The first run in the golden path intentionally uses read-only — switch modes only when you need mutations.

Budget exceeded

Symptom

The run stops with status: "failed:budget" or the agent reports it cannot continue because the iteration/tool-call limit was reached.

Recovery

Increase iteration limit:

teaagent agent run gpt "your task" --max-iterations 50

Increase tool-call limit:

teaagent agent run gpt "your task" --max-tool-calls 100

Set a cost cap (cents):

teaagent agent run gpt "your task" --max-estimated-cost-cents 500

Use a leaner context profile to reduce token pressure:

teaagent agent run gpt "your task" --context-profile lean

Preflight first to estimate token budget:

teaagent agent preflight gpt "your task" --root .
# Check token_budget in the output for green/yellow/red pressure

Undo unavailable

Symptom

teaagent undo --last fails or /undo in TUI shows "nothing to undo" when you expected a rollback.

Common causes

Cause What to do
No undo journal was recorded. The run did not write any workspace files. Nothing to undo — inspect the run with teaagent agent show <run_id> to confirm no file changes occurred.
The undo journal file was deleted or cleaned up. Check if .teaagent/undo.jsonl exists. If missing, use git to review changes: git diff or git stash.
You are in a non-git workspace and no journal exists. TeaAgent's checkpoint restore requires a git repo. For non-git workspaces, undo relies on the journal. If neither is available, revert manually.
Checkpoint restore was used instead of journal undo. Checkpoint restore is a full workspace revert (git-level). If you had unrelated manual edits, they may have been reverted too. In the future, keep unrelated edits committed before running undo.

Recovery

Inspect what the last run did:

teaagent agent show <run_id> --root .
cat .teaagent/runs/<run_id>.jsonl

Manual recovery options:

# Git-based recovery
git status
git diff HEAD
git checkout -- <file>   # restore a specific file
git stash                # stash changes for later inspection

# Journal-based recovery (if journal exists)
# Journal records are in .teaagent/undo.jsonl
# Files are restored to pre-write state when journal undo succeeds

Verify undo mechanism used:

TUI /undo and CLI teaagent undo --last explicitly label whether journal undo or checkpoint restore was used. Check the output for "mechanism": "journal undo" or "mechanism": "checkpoint restore".
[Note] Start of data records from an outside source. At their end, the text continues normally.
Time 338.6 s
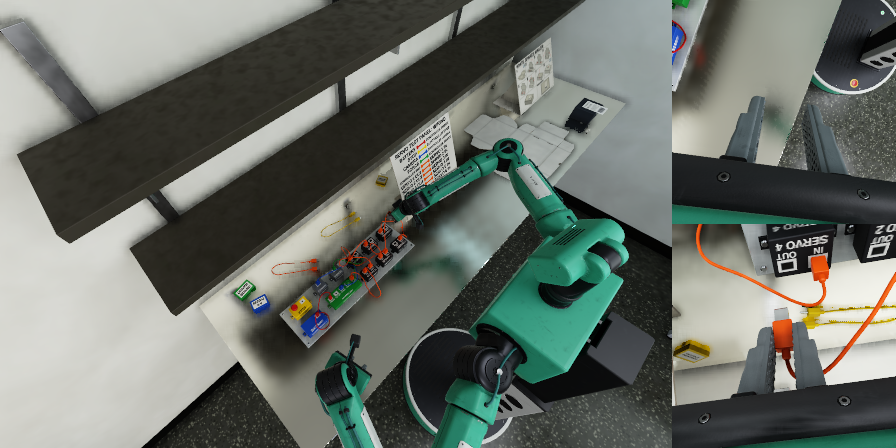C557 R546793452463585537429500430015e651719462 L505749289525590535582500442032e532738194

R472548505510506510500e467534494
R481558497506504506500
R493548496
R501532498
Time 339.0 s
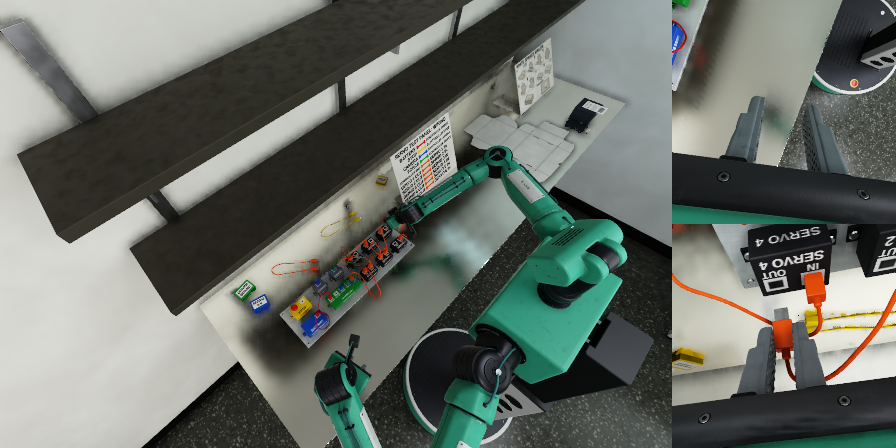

Persistence error handling (P1-C fix)

As of 2026-06-05, ChatSessionController handles persistence failures with classified warnings instead of broad exception swallowing or uncontrolled crashes:

  • Store save failures (OSError, RuntimeError): logged as WARNING with run_id; the task result is still returned to the caller.
  • Undo journal save failures (OSError, RuntimeError): logged as WARNING with run_id; the task result is still returned.
  • Undo restore failures (OSError, RuntimeError, ValueError, JSONDecodeError): logged as WARNING and surfaced to the user as [TeaAgent] journal undo error:.
  • Unexpected exceptions (e.g. AttributeError, TypeError): still propagate so they are visible in test suites and operator tooling.
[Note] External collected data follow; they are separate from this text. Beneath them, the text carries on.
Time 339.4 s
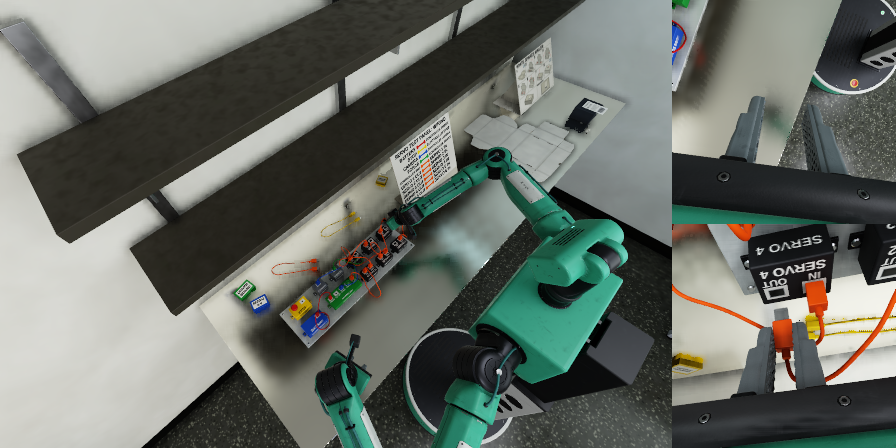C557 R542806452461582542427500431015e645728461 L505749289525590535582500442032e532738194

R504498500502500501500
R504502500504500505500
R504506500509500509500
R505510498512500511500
The controller exposes a _store_factory test seam so that persistence failure scenarios can be verified without mocking the filesystem. See tests/test_controller_persistence.py.
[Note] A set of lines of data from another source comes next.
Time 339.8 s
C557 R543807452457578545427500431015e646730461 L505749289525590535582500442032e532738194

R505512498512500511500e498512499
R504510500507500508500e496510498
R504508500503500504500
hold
Known broken or risky paths

Path Status Safer alternative
teaagent agent run --background <run_id> Can treat run id as a task. teaagent agent interactive-review <run_id>
TUI /cost as spend truth Known display gap. Run summary or provider dashboard.
TUI /undo when no journal exists Falls back to checkpoint restore (explicitly labeled). Check git status, then use teaagent chat /undo or manual git review.
teaagent chat <task> Needs execute/reject fix. Use teaagent agent run "<task>" or REPL prompt after launch.

Continuity acceptance criteria

A continuity feature is daily-driver ready only when:

  • The user sees one canonical command for the current state.
  • The run id maps to a stored task and observations.
  • Pending approvals survive the transition.
  • The command either continues safely or refuses clearly.
  • The audit log records the transition.